The town of Boort represents a microcosm of the country of Australia. Particularly, the town embodies the socioeconomic divisions and hierarchies that exist between white and Aboriginal Australians. The prejudice that Aboriginal characters such as Jimmy Raven, David, and Walter are subjected to in Boort reflects wider national patterns of prejudice and division. This is exemplified, for instance, in the fact that the town is reluctant to include Jimmy Raven on its World War I monument, in spite of his service during the war. Walter and David also face their share of discrimination in the town—as when they receive hostile stares and looks when they enter the town pub. The prejudice that Jimmy, David, and Walter experience alludes to historical discrimination and prejudice faced by the country’s Aboriginal inhabitants. Furthermore, the socioeconomic inequality that exists between the white and Aboriginal residents of Boort reveals the gap that exists between these two groups; white Boort residents such as the Mortlocks wield an immense amount of socioeconomic power because of their legal ownership of much of the land around the town, while Aboriginal characters such as Jimmy Raven and Walter are socioeconomically disadvantaged and dispossessed. This is reflected in the fact that Aboriginal characters must fight for physical access to, and protection of, their Aboriginal heritage—such as the stone circle that sits on the Mortlocks’ property—even though they have a claim to this heritage, and the land in fact belonged to them before it belonged to white settlers such as the Mortlocks. As such, Boort’s economic and social fabric—which privileges whites over Aboriginals—embodies the wider unjust economic and social hierarchies of the Australian nation.
Boort Quotes in Crow Country
But the crow could read the old signs, the old stories. They might be hidden, but they had not vanished. Crow was hidden, too, but he was not gone. Crow was awake. Now it would begin.
“David and I,” Ellie said in a low voice, “well, we used to go out together.” She glanced about, but there was no one within earshot. “Years ago, before I met your father. But it was - difficult.”
“Because he’s black?”
“Yes, partly. Mostly.”
[…] Dad had fought the whole town council, when the war memorial was built, to have Jimmy’s name put on it, too.
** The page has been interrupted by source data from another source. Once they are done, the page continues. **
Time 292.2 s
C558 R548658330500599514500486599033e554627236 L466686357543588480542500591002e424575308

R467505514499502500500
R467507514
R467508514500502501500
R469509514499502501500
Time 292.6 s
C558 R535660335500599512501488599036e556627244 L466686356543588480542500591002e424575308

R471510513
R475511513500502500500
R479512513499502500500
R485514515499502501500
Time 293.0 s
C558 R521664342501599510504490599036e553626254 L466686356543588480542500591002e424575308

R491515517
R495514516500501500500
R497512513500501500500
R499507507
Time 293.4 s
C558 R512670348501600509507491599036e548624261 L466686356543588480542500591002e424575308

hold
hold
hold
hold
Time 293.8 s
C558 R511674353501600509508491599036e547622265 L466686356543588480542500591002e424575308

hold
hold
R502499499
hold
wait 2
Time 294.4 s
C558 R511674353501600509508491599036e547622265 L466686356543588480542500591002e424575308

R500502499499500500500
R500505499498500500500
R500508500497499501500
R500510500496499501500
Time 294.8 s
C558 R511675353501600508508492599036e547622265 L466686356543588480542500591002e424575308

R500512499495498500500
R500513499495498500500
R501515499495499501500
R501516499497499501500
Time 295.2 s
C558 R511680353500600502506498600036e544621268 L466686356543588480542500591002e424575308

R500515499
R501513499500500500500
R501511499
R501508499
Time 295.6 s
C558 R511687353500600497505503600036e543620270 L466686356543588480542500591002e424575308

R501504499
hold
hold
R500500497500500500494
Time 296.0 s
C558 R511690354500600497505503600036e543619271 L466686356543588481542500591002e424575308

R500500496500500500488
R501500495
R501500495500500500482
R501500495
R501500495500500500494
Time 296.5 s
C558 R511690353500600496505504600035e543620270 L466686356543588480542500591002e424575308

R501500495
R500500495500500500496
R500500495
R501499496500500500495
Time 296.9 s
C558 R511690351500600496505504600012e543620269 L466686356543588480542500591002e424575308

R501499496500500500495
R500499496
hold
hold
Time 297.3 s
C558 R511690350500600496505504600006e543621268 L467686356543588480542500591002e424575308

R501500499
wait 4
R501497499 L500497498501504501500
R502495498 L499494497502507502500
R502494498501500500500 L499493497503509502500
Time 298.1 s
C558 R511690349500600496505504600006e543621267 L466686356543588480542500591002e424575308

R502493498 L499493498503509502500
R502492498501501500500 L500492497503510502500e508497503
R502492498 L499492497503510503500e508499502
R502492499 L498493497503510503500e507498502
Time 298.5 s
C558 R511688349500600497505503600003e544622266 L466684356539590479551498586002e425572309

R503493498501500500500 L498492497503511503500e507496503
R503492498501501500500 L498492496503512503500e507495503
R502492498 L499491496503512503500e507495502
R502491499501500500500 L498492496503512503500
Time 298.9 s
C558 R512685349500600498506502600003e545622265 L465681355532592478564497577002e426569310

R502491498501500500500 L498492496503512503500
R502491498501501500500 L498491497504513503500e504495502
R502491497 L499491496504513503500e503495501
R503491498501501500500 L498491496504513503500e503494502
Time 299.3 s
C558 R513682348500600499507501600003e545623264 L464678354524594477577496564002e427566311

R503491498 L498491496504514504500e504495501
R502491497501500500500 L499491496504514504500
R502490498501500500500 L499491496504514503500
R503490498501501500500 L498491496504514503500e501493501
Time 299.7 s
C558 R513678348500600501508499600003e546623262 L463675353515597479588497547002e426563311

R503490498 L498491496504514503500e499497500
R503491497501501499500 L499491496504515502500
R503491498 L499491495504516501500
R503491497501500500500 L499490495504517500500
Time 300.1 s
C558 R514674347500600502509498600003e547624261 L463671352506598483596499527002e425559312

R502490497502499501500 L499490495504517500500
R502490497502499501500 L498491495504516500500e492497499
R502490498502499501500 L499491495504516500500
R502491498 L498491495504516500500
They said it couldn’t be done, because Jimmy hadn’t enlisted in Boort; he’d joined up down in Melbourne. But Dad said he belonged in Boort as much as anyone, and deserved to have his name up there with the rest. After all, Bert Murchison had joined up in Melbourne, too, and no one said he should be left off.
“Life’s not fair.” Jules wrenched Sadie’s cue from her. “Go on, piss off with your abo boyfriend.”
A ripple of nervous laughter ran around the annex. Sadie heard someone mutter something-lover.
“Like her mother,” murmured someone else.
“Well, it is his land, Jimmy,” said Clarry. “Why shouldn’t he build a dam if he wants to?”
[…]
“No!” Jimmy broke away; Sadie could see the fierce light in his eyes. “No. He mustn’t do that.” […] “It’s like - it’d be like me settin’ that church on fire.” Jimmy flung out his arm in the direction of the little weatherboard church. “What would you say if I set the church on fire, hey?”
“Can’t take discipline, though, that’s the trouble,” said Craig. “Brains aren’t wired up that way. Brilliant, quick, amazing skills, but unreliable. Can’t turn up to training week in, week out. No commitment, no discipline.”
“For our people, the land was created long ago, in the time of the Dreaming, when the ancestral spirits moved across the country. They made the hills and the rivers, the swamps and the waterholes. That’s why our spirit ancestors are so important. They make the land, and the land belongs to them, and they make us, too […] round this country, everything belongs to Bunjil the Eaglehawk, or Waa the Crow.”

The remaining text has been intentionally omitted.